Wang Zifeng, Cao Lang, Danek Benjamin, Jin Qiao, Lu Zhiyong, Sun Jimeng
Siebel School of Computing and Data Science, University of Illinois Urbana-Champaign, Urbana, IL, USA.
Keiji.AI Inc, Seattle, USA.
NPJ Digit Med. 2025 Aug 8;8(1):509. doi: 10.1038/s41746-025-01840-7.

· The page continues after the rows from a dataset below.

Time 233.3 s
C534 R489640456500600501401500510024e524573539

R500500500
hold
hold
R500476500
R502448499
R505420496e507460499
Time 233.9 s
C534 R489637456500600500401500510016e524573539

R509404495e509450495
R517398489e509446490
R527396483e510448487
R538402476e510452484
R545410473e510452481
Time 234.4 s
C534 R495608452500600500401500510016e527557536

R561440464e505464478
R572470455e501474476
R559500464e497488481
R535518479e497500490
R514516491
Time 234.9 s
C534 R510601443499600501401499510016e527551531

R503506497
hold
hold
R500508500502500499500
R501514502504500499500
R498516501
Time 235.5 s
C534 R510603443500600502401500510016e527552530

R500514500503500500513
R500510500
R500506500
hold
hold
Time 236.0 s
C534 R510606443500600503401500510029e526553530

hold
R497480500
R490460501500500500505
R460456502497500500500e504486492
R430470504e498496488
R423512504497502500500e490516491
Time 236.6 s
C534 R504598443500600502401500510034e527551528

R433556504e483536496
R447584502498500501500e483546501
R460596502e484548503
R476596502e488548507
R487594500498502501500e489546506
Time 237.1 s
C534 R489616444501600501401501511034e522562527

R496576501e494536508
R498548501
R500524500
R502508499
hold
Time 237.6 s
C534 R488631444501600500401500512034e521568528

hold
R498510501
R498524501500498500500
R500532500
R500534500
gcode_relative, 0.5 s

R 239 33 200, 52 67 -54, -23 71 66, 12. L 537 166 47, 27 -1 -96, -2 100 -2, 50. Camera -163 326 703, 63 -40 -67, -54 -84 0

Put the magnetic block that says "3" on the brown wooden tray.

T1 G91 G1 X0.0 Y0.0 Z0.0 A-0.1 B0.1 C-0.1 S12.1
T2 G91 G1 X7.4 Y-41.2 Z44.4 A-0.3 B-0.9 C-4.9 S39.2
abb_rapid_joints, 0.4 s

Clinical evidence synthesis largely relies on systematic reviews (SR) of clinical studies from medical literature. Here, we propose a generative artificial intelligence (AI) pipeline named TrialMind to streamline study search, study screening, and data extraction tasks in SR. We chose published SRs to build TrialReviewBench, which contains 100 SRs and 2,220 clinical studies. For study search, it achieves high recall rates (Ours 0.711-0.834 v.s. Human baseline 0.138-0.232). For study screening, TrialMind beats previous document ranking methods in a 1.5-2.6 fold change. For data extraction, it outperforms a GPT-4's accuracy by 16-32%. In a pilot study, human-AI collaboration with TrialMind improved recall by 71.4% and reduced screening time by 44.2%, while in data extraction, accuracy increased by 23.5% with a 63.4% time reduction. Medical experts preferred TrialMind's synthesized evidence over GPT-4's in 62.5%-100% of cases. These findings show the promise of accelerating clinical evidence synthesis driven by human-AI collaboration.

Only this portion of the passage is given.